Under the Company’s stock incentive plan, the number of Class A ordinary shares authorized for issuance is 8.0 million shares. At March 31, 2022, 2,092,276 Class A ordinary shares were available for future issuance under the Company’s stock incentive plan. The Compensation Committee of the Board of Directors administers the stock incentive plan. 
 
Contractual Obligations and Commitments
 
Due to the nature of our reinsurance operations, the amount and timing of the cash flows associated with our reinsurance contractual liabilities will fluctuate, perhaps materially, and, therefore, are highly uncertain.

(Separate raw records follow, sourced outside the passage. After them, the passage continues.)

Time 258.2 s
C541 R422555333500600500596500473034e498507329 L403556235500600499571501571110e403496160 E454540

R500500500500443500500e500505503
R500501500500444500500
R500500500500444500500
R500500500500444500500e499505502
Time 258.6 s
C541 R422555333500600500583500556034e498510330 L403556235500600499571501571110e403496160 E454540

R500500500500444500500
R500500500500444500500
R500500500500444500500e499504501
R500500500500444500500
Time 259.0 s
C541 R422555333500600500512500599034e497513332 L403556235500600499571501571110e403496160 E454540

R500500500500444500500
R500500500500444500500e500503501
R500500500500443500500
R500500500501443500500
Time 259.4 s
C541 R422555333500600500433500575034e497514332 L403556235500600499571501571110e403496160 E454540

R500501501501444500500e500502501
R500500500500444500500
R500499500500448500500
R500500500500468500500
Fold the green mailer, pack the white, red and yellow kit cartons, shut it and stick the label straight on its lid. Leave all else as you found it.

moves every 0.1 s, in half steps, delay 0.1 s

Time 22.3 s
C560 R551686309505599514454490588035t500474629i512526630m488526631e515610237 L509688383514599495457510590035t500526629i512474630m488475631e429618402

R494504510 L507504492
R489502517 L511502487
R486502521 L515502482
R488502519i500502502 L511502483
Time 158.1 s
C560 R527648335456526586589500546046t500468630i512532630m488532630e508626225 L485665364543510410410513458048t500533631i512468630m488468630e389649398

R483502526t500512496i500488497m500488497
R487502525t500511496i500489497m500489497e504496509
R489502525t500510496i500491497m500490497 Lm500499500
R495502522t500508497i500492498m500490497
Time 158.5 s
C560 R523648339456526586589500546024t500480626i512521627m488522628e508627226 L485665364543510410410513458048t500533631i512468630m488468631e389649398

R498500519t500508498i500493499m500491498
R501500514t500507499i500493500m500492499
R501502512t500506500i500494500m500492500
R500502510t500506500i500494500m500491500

At March 31, 2022, we estimate that we will pay the loss and loss adjustment expense reserves as follows: 
Less than
 1 year
1-3 years3-5 yearsMore than
 5 years
Total
   ($ in thousands)
Loss and loss adjustment expense reserves (1)
$282,808 $159,800 $49,972 $56,562 $549,141 
(1)      Due to the nature of our reinsurance operations, the amount and timing of the cash flows associated with our reinsurance contractual liabilities will fluctuate, perhaps materially, and, therefore, are highly uncertain.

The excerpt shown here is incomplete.